Dans l’étape finale, VOC RBD Halos ont été comparés à la souche ancestrale/type sauvage (WT) Halo. S’il y avait des changements considérables dans les comparaisons Halo, la nouvelle variante a été exposée à des analyses de modélisation MD basées sur l’ESF pour estimer les changements correspondants dans les affinités de liaison pour hACE2.
résultats et discussion
Parmi les séquences génomiques du SRAS-CoV-2, 7 700 325 mutations ont été identifiées, soit 0,7 % de tous les résidus d’acides aminés. Par rapport aux résultats de l’étude d’août 2020, dans lesquels 185 substitutions d’acides aminés ont été identifiées parmi 73 042 séquences S RBD, le nombre de mutations observé dans la présente étude était 588 fois plus élevé, ce qui indique l’évolution du SRAS-CoV-2.

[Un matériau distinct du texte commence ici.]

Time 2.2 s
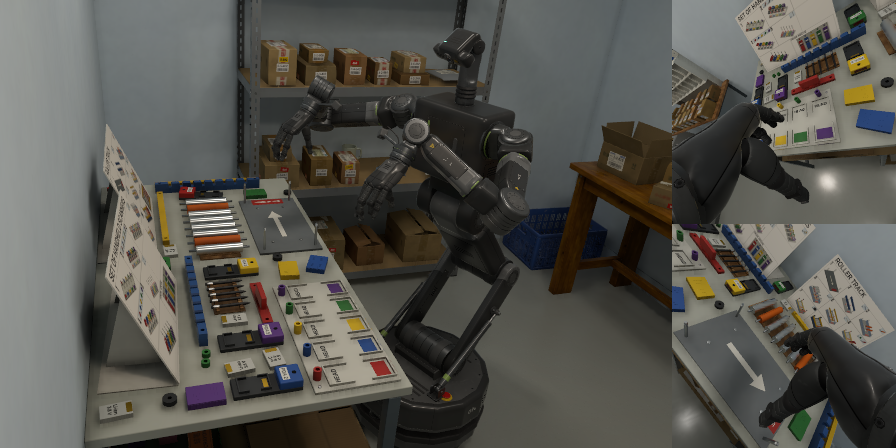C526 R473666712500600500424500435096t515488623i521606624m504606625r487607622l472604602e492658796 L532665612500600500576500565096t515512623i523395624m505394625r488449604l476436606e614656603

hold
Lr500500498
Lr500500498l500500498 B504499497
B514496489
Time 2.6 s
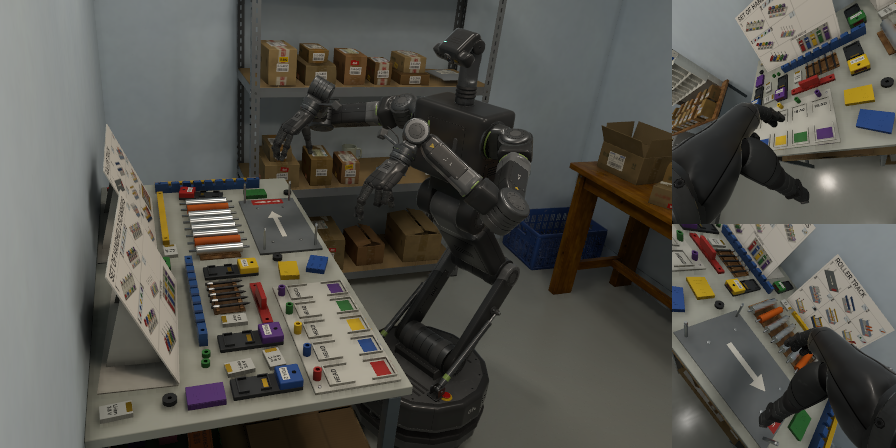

En particulier, un nombre significativement plus élevé de mutations (n = 7 451 124) ont été identifiées dans le RBM (motif de liaison au récepteur) au sein du S RBD, correspondant à 2 % des résidus. Le nombre de mutations RBM était 1547 fois supérieur à celui observé en août 2020 (n = 73 042).
Sur le nombre total de séquences RBM et RBD identifiées (n = 5 173 253 séquences), 85 % contenaient ≥ 1 mutation. Dans la structure Omicron VOC, 15 mutations ont été identifiées dans le S RBD, dont dix mutations se sont produites dans RBM, un nombre de mutations ≥ 3 fois plus élevé que les VOC précédents dans la région. En outre, six mutations Omicron S RBD (N440K, K417N, T478K, S477N, N501Y et E484A) se sont produites simultanément dans d’autres COV du SRAS-CoV-2, dont les mutations S477N, N440K, N501Y et T478K ont été signalées comme potentiellement améliorer les affinités de liaison SARS-CoV-2 S pour hACE2.

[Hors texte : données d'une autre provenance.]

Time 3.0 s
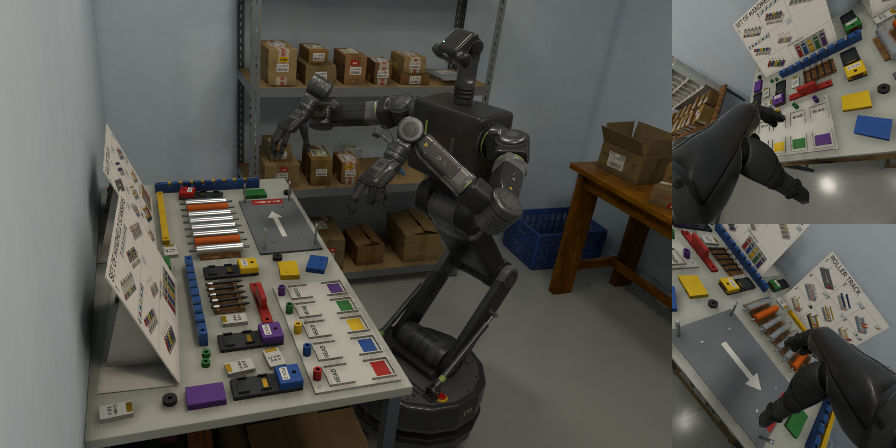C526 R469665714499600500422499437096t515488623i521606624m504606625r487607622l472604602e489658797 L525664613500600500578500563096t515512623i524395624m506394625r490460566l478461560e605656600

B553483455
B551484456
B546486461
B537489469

En outre, sur les neuf mutations Omicron S RBD restantes (S371L, G339D, S375F, S373P, G496S, G446S, Q498R, Q493R et Y505H), les impacts potentiels des mutations Q493R, Q498R et G339D sur l’amélioration de l’affinité de liaison pour hACE2 ont été rapporté dans les précédents in vitro ou en silicone études. Il convient de noter que les analyses du nuage de points de différence Halo ont montré la plus grande influence sur le site de liaison S RBD-hACE2 pour Omicron par rapport aux COV précédents.

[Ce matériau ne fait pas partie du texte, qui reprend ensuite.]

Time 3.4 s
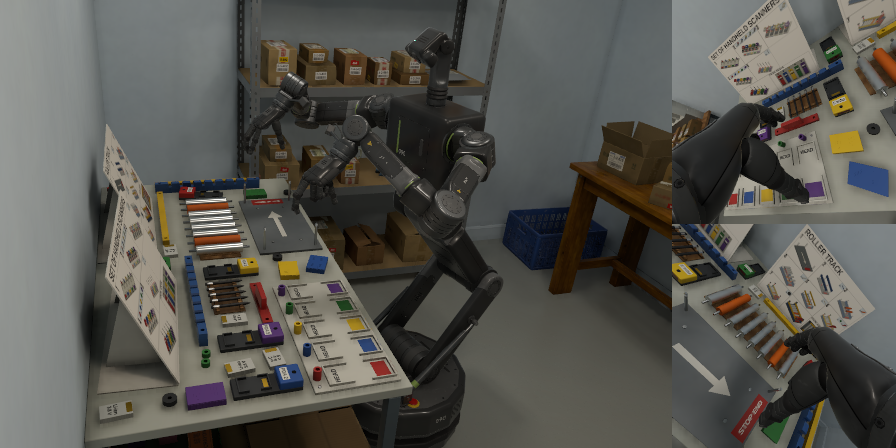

Les analyses ESF ont montré que l’affinité de liaison d’Omicron pour hACE2 était 7,7 fois supérieure à celle du SARS-CoV-2 WT et la plus grande parmi tous les COV à l’exception de l’Alpha VOC. Le profil structurel d’Omicron était lié à une combinaison du Beta VOC et du Delta VOC avec plus d’altérations au niveau du site de mutation N440K et des mutations telles que S371L, G339D, S375F, S373P, N440K, K417N, S477N, G446S, E484A, G496S, Q498R, Q493R, Y505H et N501Y n’étaient présents que dans le COV d’Omicron.
À l’interface de la liaison Omicron S RBD-hACE2, le remplacement de la glutamine par l’arginine a été observé en position 493, produisant une liaison hydrogène nouvelle et robuste pour l’acide aminé E35 de hACE2. L’affinité de liaison plus faible d’Omicron (et une évasion immunitaire plus élevée) qu’Alpha peut être due à la présence de la mutation K417N dans Omicron qui perturbe les ponts salins vers D30 du récepteur hACE2. Au contraire, le N501Y (un résidu important pour la liaison hACE2) a localement augmenté l’hydrophobicité dans Omicron (et dans les Alpha VOC, Beta VOC et Gamma VOC).
Conclusion
Dans l’ensemble, les résultats de l’étude ont montré une affinité de liaison au récepteur hACE2 plus élevée pour Omicron S RBD par rapport à la souche SARS-CoV-2 WT et ont souligné l’importance d’analyses évolutives continues et d’évaluations structurelles pour développer des vaccins SARS-CoV-2 mis à jour.